Pourquoi la réforme de la carte scolaire est explosive
EDUCATION•Changer le système, c’est risquer de se mettre à dos une partie des parents - et de son électorat…
Delphine Bancaud
Depuis son arrivée au pouvoir en 2012, le gouvernement répète que la lutte contre les inégalités scolaires est sa priorité. Mais force est de constater qu’il a tardé à s’emparer de la question de la carte scolaire. C’est désormais chose faite, comme le souligne Libération ce dimanche, qui confirme que Najat Vallaud-Belkacem annoncera début novembre une expérimentation sur le sujet concernant les collèges. Car c’est surtout à ce niveau que l’absence de mixité sociale est la plus criante dans certains établissements.
Il faut dire que le sujet est brûlant. Depuis des décennies, le débat court et aucune solution ne s’est avérée efficace pour améliorer la mixité sociale et scolaire des établissements. Ni le système de libre choix d’inscription des élèves dans les établissements, ni une carte scolaire rigide, ni un assouplissement des règles en vigueur n’ont été satisfaisants. Et les gouvernements successifs s’y sont cassé les dents.

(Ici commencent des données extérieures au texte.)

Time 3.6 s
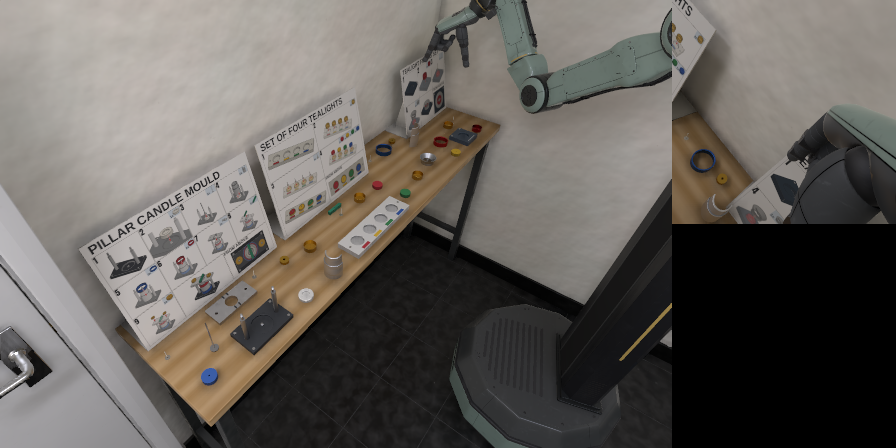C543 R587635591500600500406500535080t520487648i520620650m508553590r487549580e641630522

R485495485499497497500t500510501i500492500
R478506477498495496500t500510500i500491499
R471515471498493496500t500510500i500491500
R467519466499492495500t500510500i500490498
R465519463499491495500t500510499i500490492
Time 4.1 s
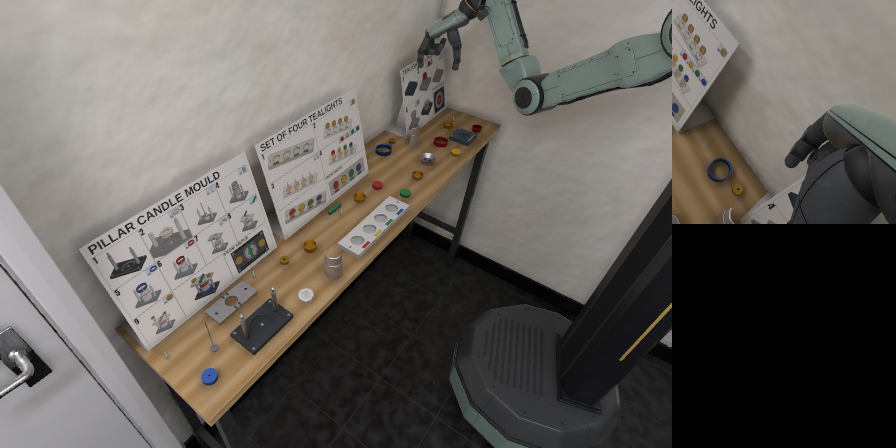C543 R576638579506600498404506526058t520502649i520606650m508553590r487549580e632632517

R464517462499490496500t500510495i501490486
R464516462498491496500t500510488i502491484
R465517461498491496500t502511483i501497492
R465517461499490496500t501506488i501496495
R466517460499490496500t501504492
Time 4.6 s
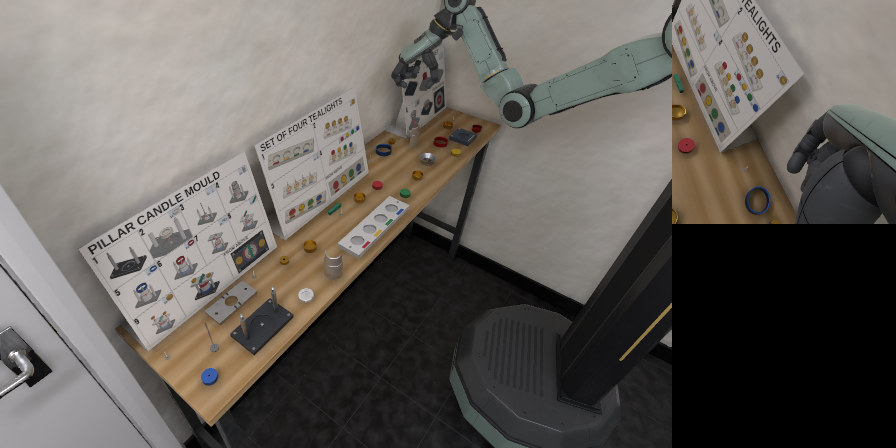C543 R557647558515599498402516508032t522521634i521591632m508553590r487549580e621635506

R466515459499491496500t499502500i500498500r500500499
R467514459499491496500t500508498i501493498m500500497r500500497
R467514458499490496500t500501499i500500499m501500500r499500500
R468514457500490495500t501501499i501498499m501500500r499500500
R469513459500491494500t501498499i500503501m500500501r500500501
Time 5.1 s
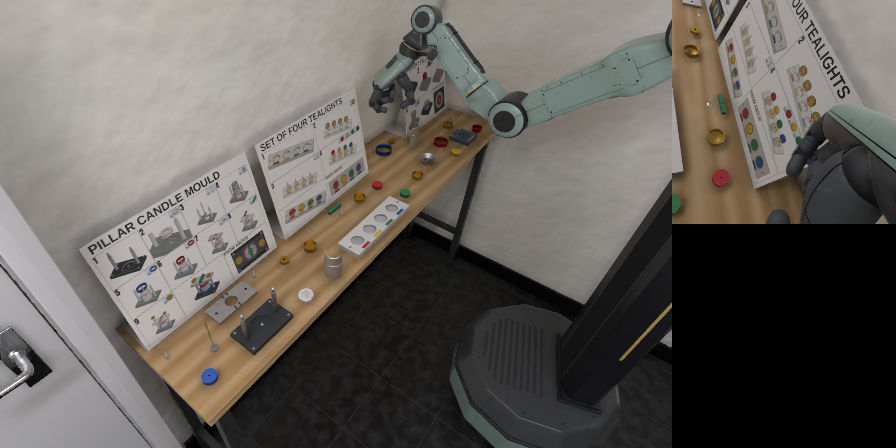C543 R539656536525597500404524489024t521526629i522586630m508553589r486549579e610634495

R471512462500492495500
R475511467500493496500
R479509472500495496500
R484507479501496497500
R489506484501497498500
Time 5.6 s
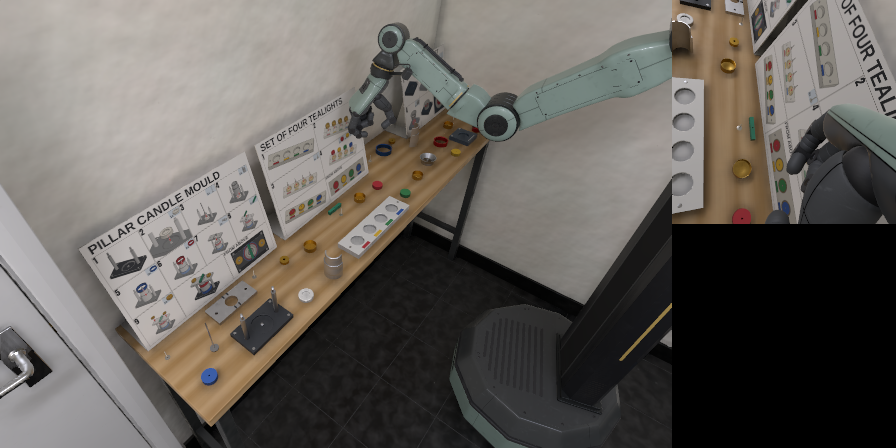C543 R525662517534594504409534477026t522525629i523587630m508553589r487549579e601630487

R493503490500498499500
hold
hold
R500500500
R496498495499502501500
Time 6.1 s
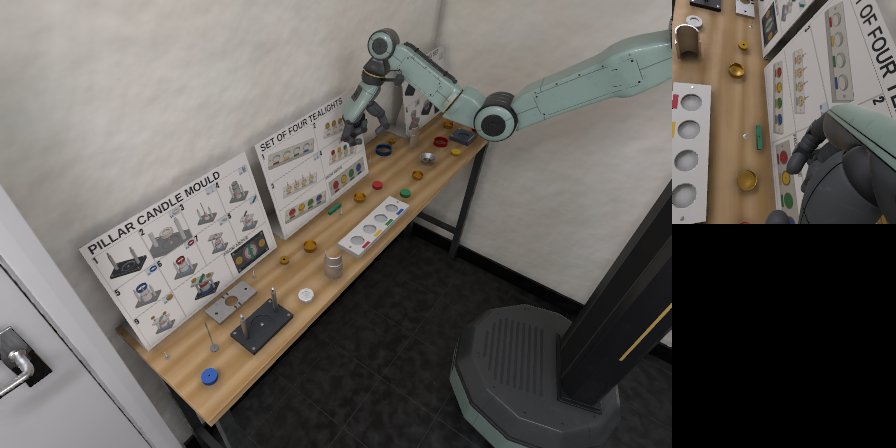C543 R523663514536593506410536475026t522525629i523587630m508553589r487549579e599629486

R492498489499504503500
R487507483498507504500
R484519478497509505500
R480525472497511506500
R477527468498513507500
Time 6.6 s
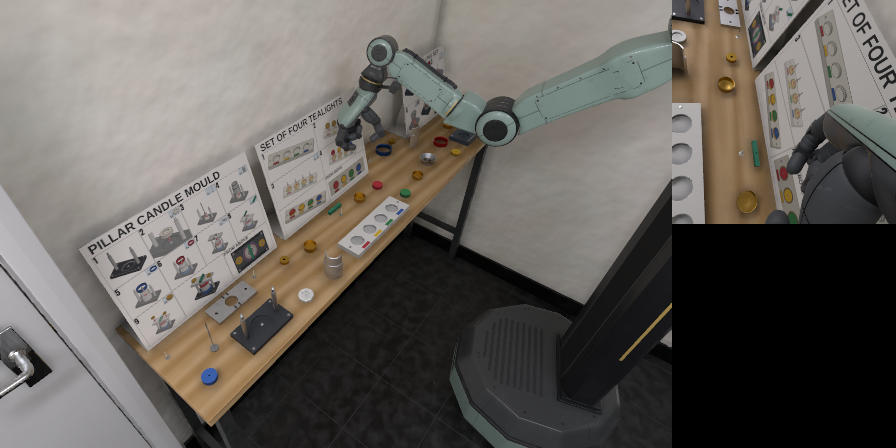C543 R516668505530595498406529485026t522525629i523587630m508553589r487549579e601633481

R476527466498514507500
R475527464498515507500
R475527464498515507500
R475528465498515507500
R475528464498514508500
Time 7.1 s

Un dossier de fond qui demande du temps
Si le ministère de l’Education a tardé à s’attaquer à ce dossier, c’est sans doute parce qu’il était empêtré dans la réforme des rythmes scolaires, puis dans celle du collège. « Il ne pouvait pas risquer de se mettre à dos une partie des parents issus des milieux favorisés, qui préfèrent que leurs enfants restent entre eux », souligne Marie Duru-Bellat, sociologue de l’éducation*. Sans compter que le sujet est délicat politiquement et fait ressortir régulièrement des clivages entre la droite et la gauche. Nathalie Mons, présidente du Conseil national de l’évaluation du système scolaire, souligne aussi la complexité du dossier qui ne peut être résolu dans le court terme : « Il faut forcément passer par des expérimentations et tenter d’enrôler les parents pour qu’il y ait un consensus ».

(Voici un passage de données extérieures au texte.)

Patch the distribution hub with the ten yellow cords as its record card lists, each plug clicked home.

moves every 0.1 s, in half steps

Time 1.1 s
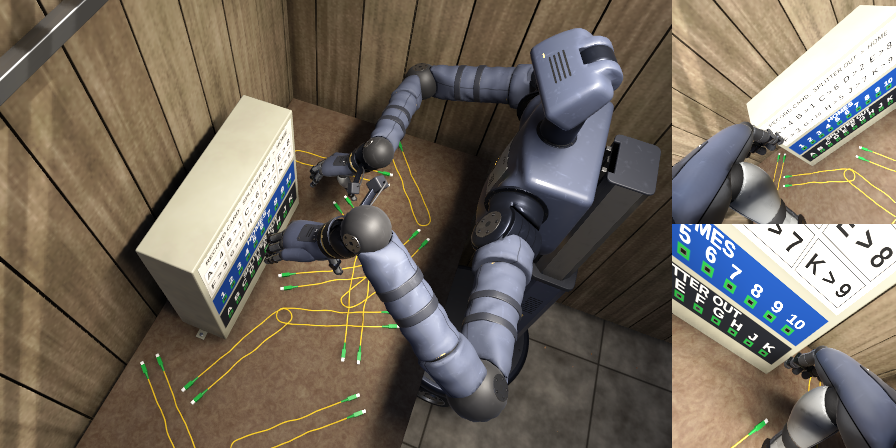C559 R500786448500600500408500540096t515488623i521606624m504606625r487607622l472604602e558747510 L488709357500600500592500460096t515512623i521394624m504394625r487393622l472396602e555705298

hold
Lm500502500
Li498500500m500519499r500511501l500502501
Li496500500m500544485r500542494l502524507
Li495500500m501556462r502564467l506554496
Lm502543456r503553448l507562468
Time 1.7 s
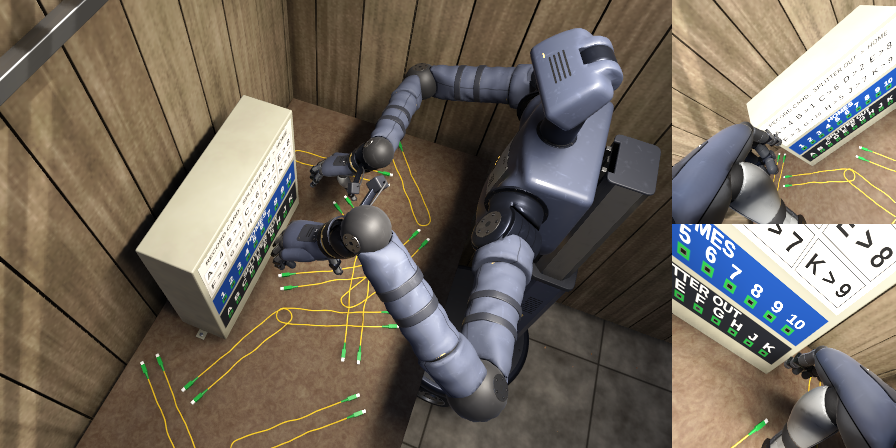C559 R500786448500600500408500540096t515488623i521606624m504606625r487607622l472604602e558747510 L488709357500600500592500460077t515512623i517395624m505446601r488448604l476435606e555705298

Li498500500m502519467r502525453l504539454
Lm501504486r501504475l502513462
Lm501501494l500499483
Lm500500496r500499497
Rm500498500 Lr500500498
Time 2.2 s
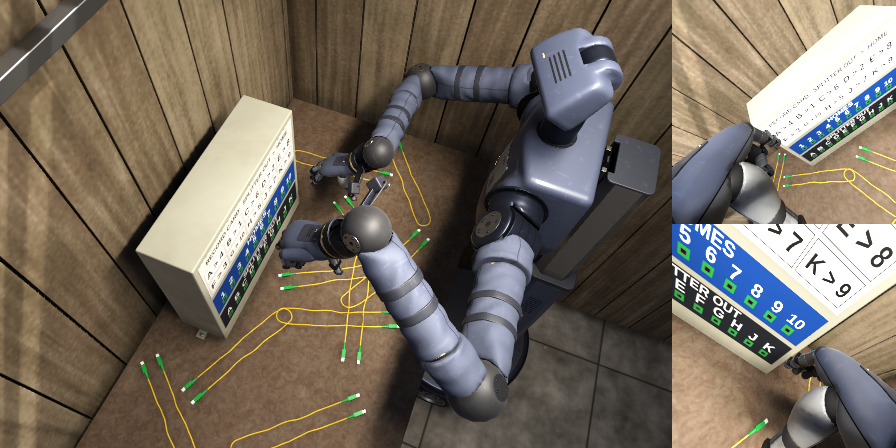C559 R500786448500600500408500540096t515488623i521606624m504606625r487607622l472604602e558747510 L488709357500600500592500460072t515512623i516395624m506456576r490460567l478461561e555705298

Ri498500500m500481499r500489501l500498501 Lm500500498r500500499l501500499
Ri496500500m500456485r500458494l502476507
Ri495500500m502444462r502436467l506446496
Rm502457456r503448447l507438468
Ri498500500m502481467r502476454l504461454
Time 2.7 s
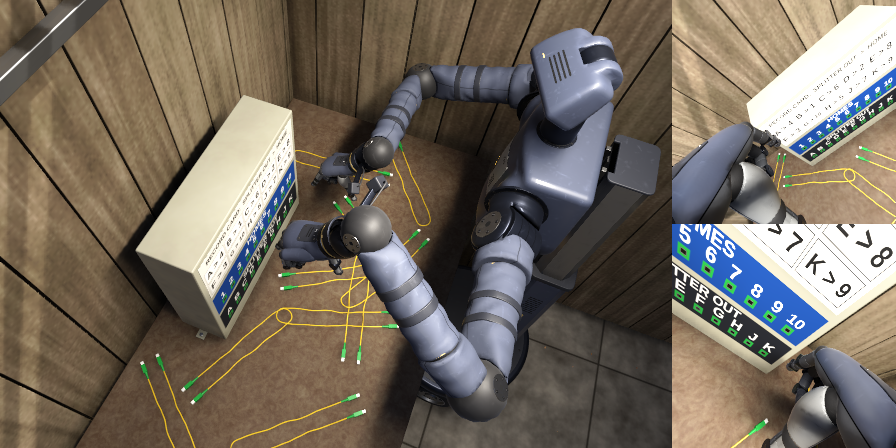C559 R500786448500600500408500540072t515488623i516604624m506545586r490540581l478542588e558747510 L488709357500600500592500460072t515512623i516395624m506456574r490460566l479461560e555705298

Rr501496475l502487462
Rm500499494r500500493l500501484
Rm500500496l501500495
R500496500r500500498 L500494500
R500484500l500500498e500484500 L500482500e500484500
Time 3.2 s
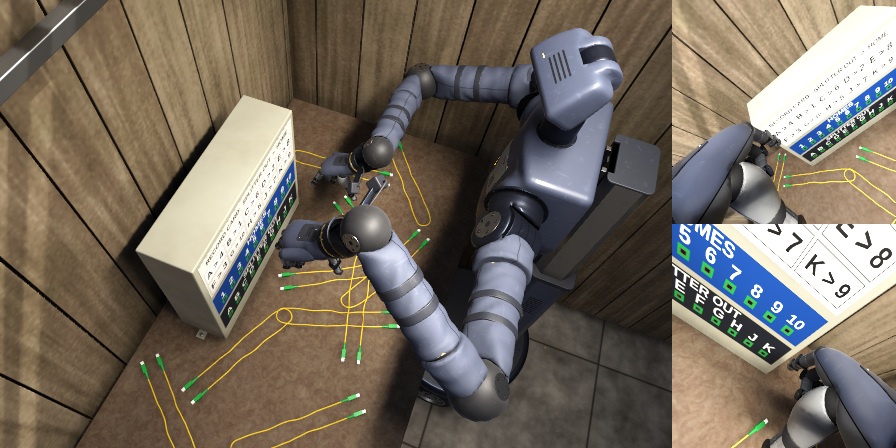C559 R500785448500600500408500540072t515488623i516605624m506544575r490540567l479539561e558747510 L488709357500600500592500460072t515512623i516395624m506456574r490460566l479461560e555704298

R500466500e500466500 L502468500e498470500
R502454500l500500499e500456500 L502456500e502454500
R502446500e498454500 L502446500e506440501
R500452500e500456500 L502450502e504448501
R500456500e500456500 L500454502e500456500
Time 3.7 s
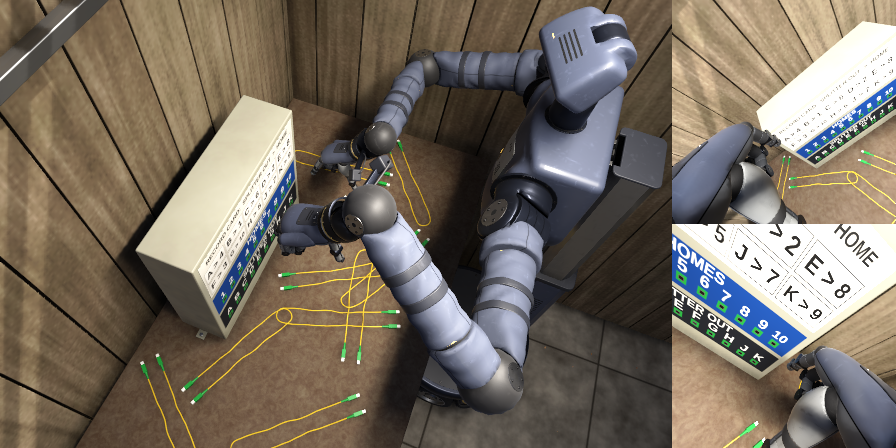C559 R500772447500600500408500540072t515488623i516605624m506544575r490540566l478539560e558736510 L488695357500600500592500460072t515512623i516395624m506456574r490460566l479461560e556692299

Les stratégies multiples des parents
Actuellement, les élèves sont affectés dans les collèges selon leur secteur géographique. Et chaque collège est rattaché à un secteur. Or, selon Nathalie Mons, « la carte scolaire est mal faite car elle reproduit la ségrégation géographique ». Du coup, certaines familles, surtout en Ile-de-France, tentent de la contourner. « Les classes moyennes essaient de fuir le collège de secteur s’il est situé dans un quartier défavorisé pour inscrire leurs enfants dans un établissement plus prisé », observe Marie Duru-Bellat. Les stratégies utilisées pour obtenir une dérogation sont multiples : « L’enfant demande une option ou une langue rare, souhaite s’inscrire dans une section sportive, ou ses parents font valoir que son frère ou sa sœur sont dans cet établissement », poursuit Marie Duru-Bellat. Certains parents achètent même une chambre de bonne ou un studio dans un beau quartier pour que leur enfant y soit sectorisé. Au final, certains collèges se sont ghettoïsés « et les enseignants débutants qui y sont affectés essayent d’en partir rapidement », souligne la sociologue.

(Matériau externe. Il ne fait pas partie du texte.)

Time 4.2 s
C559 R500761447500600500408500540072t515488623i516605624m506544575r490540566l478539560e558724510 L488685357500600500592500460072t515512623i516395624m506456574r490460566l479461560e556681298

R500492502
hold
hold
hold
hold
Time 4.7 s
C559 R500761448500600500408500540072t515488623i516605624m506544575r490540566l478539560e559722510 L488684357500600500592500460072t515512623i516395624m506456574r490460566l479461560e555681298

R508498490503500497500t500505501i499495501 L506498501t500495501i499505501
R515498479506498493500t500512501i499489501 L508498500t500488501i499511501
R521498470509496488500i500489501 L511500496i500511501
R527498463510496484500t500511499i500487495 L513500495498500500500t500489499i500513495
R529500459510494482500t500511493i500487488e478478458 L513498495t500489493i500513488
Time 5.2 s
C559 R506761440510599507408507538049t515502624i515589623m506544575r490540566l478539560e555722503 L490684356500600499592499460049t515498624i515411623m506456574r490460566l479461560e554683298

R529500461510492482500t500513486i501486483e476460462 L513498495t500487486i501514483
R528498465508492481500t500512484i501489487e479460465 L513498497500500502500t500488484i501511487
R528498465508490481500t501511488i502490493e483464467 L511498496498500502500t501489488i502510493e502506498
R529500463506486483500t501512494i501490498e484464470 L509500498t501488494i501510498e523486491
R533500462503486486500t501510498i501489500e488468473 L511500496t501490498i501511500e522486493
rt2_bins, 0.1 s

Pour contrer ce système, le ministère prévoit donc d’expérimenter dans plusieurs départements volontaires (soit une dizaine sur 101) un nouveau processus à la rentrée 2016. « Il s’agirait de définir des secteurs élargis, comprenant plusieurs collèges, afin d’y répartir ensuite les élèves en fonction de leurs origines sociales », explique à 20 minutes l’entourage de la ministre de l’Education. « C’est une solution de bon sens, qui va préparer l’opinion à l’idée qu’il faut revoir la carte scolaire. Mais l’on peut regretter que cette tentative de réforme soit tardive », estime Marie Duru-Bellat. Car l’évaluation de cette expérimentation ne pourra avoir lieu au mieux qu’au bout d’un an, ce qui nous pousse à 2017. Et l’on voit mal le gouvernement annoncer une réforme d’ampleur de la carte scolaire en fin de mandat.
*Marie Duru-Bellat est l’auteur avec François Dubet de Dix propositions pour changer l’école, paru aux éditions du Seuil, 10 euros.